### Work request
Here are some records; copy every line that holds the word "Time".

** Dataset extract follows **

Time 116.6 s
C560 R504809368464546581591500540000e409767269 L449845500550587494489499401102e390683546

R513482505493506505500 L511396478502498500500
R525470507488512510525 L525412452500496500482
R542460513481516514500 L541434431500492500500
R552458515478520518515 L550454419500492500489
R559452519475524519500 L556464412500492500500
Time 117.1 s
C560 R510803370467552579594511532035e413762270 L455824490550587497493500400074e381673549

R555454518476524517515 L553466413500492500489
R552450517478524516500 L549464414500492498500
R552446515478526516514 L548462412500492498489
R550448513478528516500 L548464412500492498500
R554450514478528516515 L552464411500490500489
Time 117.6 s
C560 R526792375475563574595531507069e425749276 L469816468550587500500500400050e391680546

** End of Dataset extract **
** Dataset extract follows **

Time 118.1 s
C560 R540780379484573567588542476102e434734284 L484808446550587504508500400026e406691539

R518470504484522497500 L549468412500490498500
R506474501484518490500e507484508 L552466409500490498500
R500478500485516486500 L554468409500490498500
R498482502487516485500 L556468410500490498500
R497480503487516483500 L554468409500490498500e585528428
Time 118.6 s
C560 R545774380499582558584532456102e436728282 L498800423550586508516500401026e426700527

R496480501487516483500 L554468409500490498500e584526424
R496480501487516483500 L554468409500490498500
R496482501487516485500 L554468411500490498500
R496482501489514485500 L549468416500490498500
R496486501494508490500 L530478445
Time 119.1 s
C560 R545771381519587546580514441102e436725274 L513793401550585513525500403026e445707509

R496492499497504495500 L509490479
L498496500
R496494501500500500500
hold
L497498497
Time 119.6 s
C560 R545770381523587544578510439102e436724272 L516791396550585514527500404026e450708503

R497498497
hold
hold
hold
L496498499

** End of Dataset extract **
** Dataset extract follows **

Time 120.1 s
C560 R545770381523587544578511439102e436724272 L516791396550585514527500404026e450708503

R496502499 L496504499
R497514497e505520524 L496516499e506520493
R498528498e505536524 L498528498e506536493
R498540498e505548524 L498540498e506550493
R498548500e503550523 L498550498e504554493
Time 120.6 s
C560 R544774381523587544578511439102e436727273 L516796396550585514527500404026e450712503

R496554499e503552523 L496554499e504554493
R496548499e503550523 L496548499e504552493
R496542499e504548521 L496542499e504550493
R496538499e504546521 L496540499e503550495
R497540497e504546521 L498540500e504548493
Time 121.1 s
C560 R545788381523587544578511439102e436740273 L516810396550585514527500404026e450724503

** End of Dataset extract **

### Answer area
Time 116.6 s
Time 117.1 s
Time 117.6 s
Time 118.1 s
Time 118.6 s
Time 119.1 s
Time 119.6 s
Time 120.1 s
Time 120.6 s
Time 121.1 s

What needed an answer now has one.